EXTRACTING GENETIC CONDITIONS THAT PREDISPOSE TO CANCER, USING THE ONLINE MENDELIAN INHERITANCE IN MAN

http://65.222.228.150/jjb/omimpre.txt

Jules J. Berman, PhD, MD
National Institutes of Health
Rockville, MD USA


Background: A complete terminology of lesions/conditions related to cancer would contain: 1) a comprehensive nomenclature of tumors; 2) a comprehensive nomenclature of precancers (morphologically identifiable lesions that precede the development of cancer); 3) a comprehensive nomenclature of acquired conditions that increase the risk of cancer (e.g. AIDS, and radiation exposure); and 4) a comprehensive nomenclature of genetic conditions that predispose to cancer (such as Li-Framumeni syndrome and Xeroderma Pigmentosum). A complete cancer terminology is currently unavailable to researchers and pathologists. The purpose of such a nomenclature would be to facilitate the integration of biomedical data with lesions of interest to cancer researchers. Data integration enables researchers to discover the medical relevance of heterogeneous data elements. The author has published informatics techniques used to compile nomenclatures 1 and 2. This abstract describes a way of compiling nomenclature 4, using the Online Mendelian Inheritance in Man (OMIM).

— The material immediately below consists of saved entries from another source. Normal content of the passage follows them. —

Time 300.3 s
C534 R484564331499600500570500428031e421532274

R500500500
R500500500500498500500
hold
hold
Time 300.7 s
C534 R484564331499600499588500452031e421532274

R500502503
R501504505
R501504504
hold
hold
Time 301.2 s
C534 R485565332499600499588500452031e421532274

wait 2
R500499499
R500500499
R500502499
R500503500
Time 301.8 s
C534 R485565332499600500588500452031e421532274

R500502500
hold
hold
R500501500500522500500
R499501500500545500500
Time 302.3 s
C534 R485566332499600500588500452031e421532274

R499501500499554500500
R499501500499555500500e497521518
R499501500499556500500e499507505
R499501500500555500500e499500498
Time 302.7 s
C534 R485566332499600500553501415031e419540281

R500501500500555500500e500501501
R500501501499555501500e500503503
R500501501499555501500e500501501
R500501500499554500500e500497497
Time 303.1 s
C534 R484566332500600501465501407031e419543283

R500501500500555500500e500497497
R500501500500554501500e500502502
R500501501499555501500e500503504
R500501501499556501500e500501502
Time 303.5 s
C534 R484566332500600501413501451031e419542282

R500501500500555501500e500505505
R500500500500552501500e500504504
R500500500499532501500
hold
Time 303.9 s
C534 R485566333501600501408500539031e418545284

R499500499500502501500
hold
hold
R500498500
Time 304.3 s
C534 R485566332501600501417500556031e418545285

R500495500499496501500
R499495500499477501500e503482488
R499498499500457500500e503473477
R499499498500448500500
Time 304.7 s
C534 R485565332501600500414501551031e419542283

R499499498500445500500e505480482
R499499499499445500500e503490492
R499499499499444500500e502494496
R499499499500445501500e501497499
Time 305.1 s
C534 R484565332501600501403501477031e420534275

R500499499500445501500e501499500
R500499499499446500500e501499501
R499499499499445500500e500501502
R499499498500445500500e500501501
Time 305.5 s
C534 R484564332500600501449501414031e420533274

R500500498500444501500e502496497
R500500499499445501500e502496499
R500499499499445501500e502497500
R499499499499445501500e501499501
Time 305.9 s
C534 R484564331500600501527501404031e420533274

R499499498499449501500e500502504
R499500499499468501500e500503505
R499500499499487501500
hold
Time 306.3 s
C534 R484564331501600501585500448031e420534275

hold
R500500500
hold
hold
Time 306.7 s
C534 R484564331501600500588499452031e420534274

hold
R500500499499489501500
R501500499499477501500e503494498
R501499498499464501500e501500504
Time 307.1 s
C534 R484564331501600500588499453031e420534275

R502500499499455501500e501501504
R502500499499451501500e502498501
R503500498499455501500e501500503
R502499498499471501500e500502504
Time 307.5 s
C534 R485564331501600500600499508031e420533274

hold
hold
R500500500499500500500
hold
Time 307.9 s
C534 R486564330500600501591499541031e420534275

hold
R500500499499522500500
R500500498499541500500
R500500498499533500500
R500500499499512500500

Technology: OMIM is a publicly available comprehensive and curated collection of all inherited conditions in man. It can be downloaded through anonymous ftp at: ftp.ncbi.nih.gov /repository/OMIM. The June 23, 2003 OMIM file was used. This file is 87,722,918 bytes in length and contains descriptions of 15,113 different inherited conditions of man. Conditions that are associated with the development of tumors are provided with a listing of the tumors that have been reported.

Design: The Perl script (omimpre.pl) collects OMIM conditions predisposed to neoplastic development. It extracts the following information from OMIM records: 1) the OMIM number of the condition; 2) the name of the condition and its synonymous or closely related terms; and 3) the names of tumors associated with the condition. The script requires an external file (look-up list) containing a comprehensive listing of neoplastic terms. Instructions for obtaining such a file can be obtained from http://65.222.228.150/jjb/ca_terms.txt. The extracted information is collected into an XML file. A version of the raw XML output file can be downloaded from htttp://65.222.228.150/jjb/omimpre.xml.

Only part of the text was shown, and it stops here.